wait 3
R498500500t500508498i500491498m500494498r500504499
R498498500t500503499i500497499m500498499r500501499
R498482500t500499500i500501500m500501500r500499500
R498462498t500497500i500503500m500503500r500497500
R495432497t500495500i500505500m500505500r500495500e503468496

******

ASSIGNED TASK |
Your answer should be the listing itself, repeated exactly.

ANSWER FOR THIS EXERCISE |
wait 3
R498500500t500508498i500491498m500494498r500504499
R498498500t500503499i500497499m500498499r500501499
R498482500t500499500i500501500m500501500r500499500
R498462498t500497500i500503500m500503500r500497500
R495432497t500495500i500505500m500505500r500495500e503468496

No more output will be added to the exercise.